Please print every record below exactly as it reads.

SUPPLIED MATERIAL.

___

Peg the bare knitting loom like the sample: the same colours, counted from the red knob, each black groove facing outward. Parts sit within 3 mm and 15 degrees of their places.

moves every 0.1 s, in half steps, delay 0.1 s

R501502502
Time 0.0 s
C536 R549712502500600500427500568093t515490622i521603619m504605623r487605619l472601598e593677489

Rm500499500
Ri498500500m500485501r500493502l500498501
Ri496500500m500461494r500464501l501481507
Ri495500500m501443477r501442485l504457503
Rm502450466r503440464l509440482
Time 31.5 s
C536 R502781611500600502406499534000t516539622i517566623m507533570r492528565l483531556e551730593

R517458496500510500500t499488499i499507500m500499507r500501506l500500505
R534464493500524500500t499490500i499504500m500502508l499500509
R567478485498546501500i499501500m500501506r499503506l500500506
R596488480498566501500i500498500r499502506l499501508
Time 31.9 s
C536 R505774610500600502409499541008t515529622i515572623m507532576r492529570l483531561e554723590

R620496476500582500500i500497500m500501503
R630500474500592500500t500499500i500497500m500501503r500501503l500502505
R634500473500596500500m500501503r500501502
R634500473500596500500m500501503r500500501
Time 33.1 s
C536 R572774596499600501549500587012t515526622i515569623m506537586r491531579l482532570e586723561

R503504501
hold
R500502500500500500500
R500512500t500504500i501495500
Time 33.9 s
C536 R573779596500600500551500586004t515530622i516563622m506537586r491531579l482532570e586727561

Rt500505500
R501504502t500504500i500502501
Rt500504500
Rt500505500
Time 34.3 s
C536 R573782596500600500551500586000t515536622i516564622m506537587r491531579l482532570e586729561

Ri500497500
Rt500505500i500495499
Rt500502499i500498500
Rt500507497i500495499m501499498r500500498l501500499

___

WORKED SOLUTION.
Peg the bare knitting loom like the sample: the same colours, counted from the red knob, each black groove facing outward. Parts sit within 3 mm and 15 degrees of their places.

moves every 0.1 s, in half steps, delay 0.1 s

R501502502
Time 0.0 s
C536 R549712502500600500427500568093t515490622i521603619m504605623r487605619l472601598e593677489

Rm500499500
Ri498500500m500485501r500493502l500498501
Ri496500500m500461494r500464501l501481507
Ri495500500m501443477r501442485l504457503
Rm502450466r503440464l509440482
Time 31.5 s
C536 R502781611500600502406499534000t516539622i517566623m507533570r492528565l483531556e551730593

R517458496500510500500t499488499i499507500m500499507r500501506l500500505
R534464493500524500500t499490500i499504500m500502508l499500509
R567478485498546501500i499501500m500501506r499503506l500500506
R596488480498566501500i500498500r499502506l499501508
Time 31.9 s
C536 R505774610500600502409499541008t515529622i515572623m507532576r492529570l483531561e554723590

R620496476500582500500i500497500m500501503
R630500474500592500500t500499500i500497500m500501503r500501503l500502505
R634500473500596500500m500501503r500501502
R634500473500596500500m500501503r500500501
Time 33.1 s
C536 R572774596499600501549500587012t515526622i515569623m506537586r491531579l482532570e586723561

R503504501
hold
R500502500500500500500
R500512500t500504500i501495500
Time 33.9 s
C536 R573779596500600500551500586004t515530622i516563622m506537586r491531579l482532570e586727561

Rt500505500
R501504502t500504500i500502501
Rt500504500
Rt500505500
Time 34.3 s
C536 R573782596500600500551500586000t515536622i516564622m506537587r491531579l482532570e586729561

Ri500497500
Rt500505500i500495499
Rt500502499i500498500
Rt500507497i500495499m501499498r500500498l501500499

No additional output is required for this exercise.